Statistical-Based Adaptive Background Modeling Algorithm for Grayscale Video

Jiawen Wu; Shiyong Wang

doi:10.3788/CJL202148.0309001

Abstract

Objective Target detection is an active research field of computer vision and forms the basis of applications such as video surveillance and live streaming. Numerous algorithms are used in target detection including traditional methods such as optical flow, frame difference, background modeling, and deep learning, the latter of which has developed rapidly in recent years. However, with the exception of background modeling, most of these algorithms are limited by factors such as budget constraints as well as low processor performance, real-time capability, and accuracy. Thus, background modeling is widely used in real applications. This method also has limitations, however. For example, background modeling will lead to poor video quality and texture and a lot of noise when processing grayscale images such as infrared video. In the present study, we address these limitations by proposing a novel statistical-based adaptive background modeling algorithm that shows high accuracy and an improved recall rate.
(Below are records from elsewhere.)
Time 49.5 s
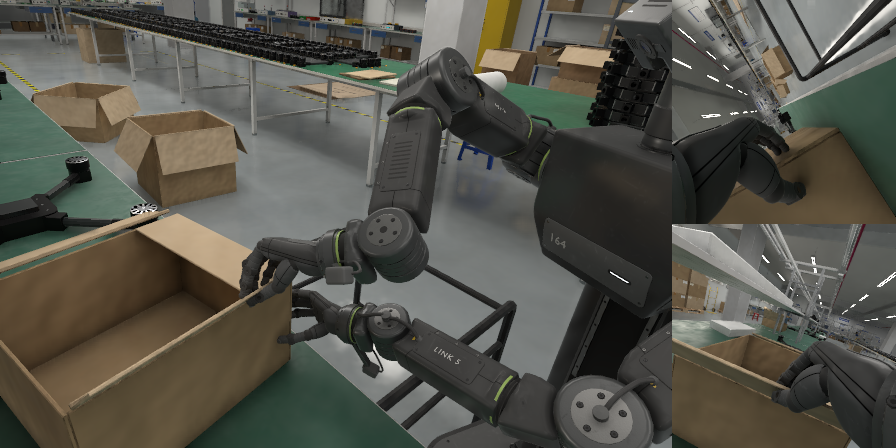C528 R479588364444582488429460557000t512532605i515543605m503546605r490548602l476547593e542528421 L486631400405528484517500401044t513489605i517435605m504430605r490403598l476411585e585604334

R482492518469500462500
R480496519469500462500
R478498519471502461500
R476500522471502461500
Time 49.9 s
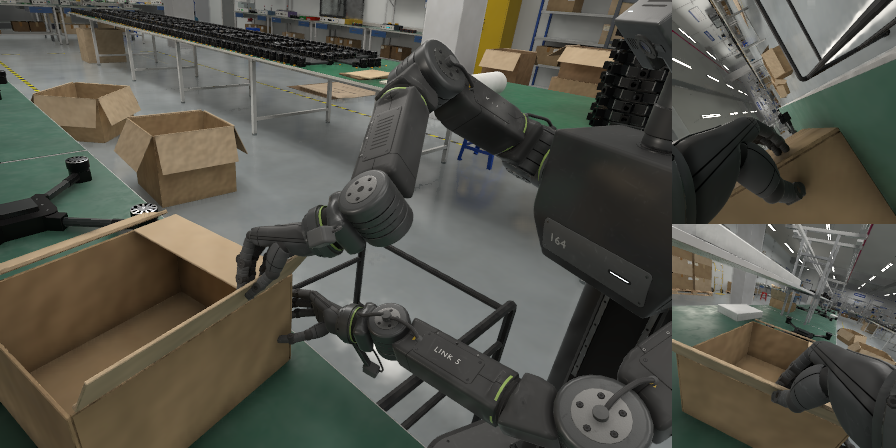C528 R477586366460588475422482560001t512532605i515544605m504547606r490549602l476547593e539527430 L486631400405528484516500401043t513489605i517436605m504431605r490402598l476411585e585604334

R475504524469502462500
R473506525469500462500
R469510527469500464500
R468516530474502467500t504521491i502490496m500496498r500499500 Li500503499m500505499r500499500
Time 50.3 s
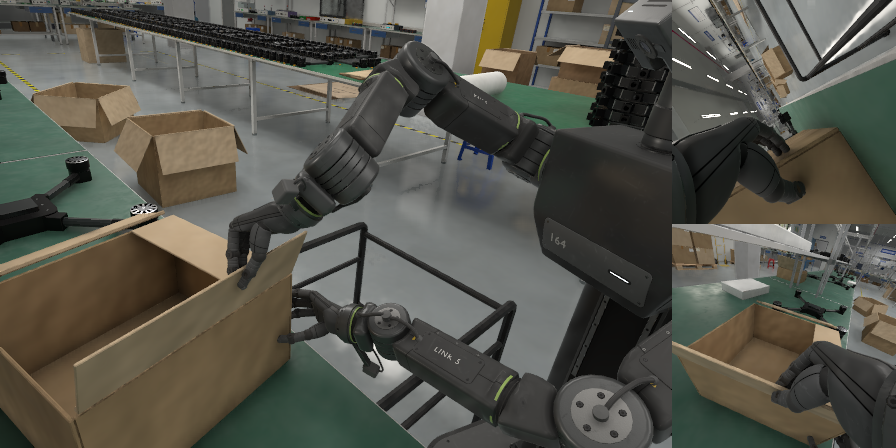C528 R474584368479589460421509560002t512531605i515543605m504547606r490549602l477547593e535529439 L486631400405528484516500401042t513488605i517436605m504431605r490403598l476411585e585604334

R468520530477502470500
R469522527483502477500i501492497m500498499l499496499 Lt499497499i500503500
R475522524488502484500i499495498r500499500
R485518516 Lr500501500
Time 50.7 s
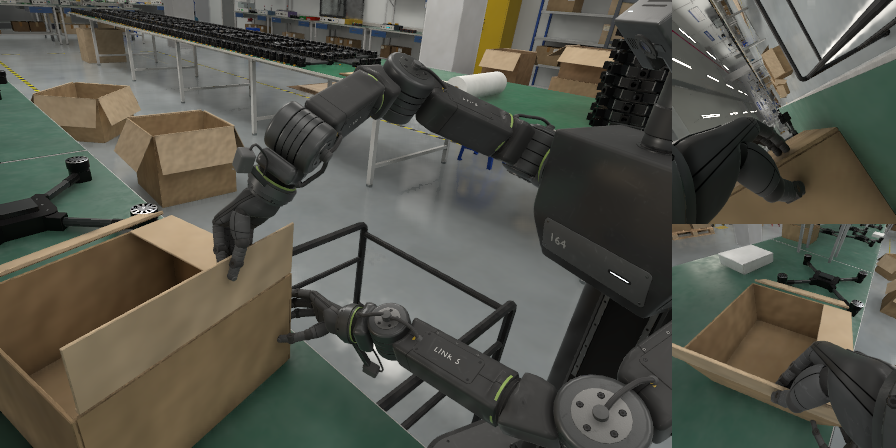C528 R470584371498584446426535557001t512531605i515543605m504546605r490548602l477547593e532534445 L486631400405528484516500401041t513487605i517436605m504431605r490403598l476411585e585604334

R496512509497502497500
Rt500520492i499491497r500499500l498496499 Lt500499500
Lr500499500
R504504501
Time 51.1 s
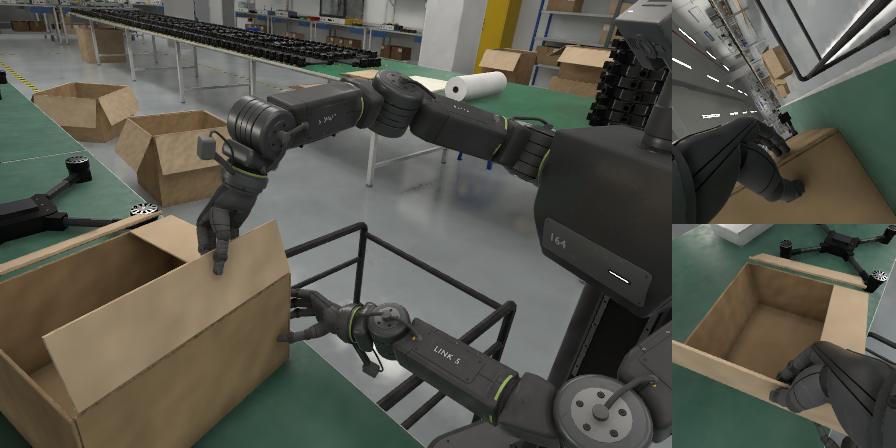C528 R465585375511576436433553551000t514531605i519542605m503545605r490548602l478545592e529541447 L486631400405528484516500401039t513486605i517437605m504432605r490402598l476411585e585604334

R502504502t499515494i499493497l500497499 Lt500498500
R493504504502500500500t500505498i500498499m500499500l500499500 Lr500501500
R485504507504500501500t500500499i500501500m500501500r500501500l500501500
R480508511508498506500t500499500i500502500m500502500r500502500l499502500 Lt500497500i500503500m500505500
Methods We build a grayscale histogram for each pixel in an 8-bit grayscale video and update it on each frame. Then, we estimate the true background from the histogram mode and obtain the noise threshold by using an improved three-frame difference method. From the results, we divide each frame into two regions: a static region and a dynamic region. For the static region, we simply apply single Gaussian modeling to the obtained noise threshold to determine the foreground. For the dynamic region, we utilize an algorithm based on kernel density estimation (KDE) for the detection. Moreover, we resolve the illumination shift and shadow by calculating the grayscale difference between the background and the input frame.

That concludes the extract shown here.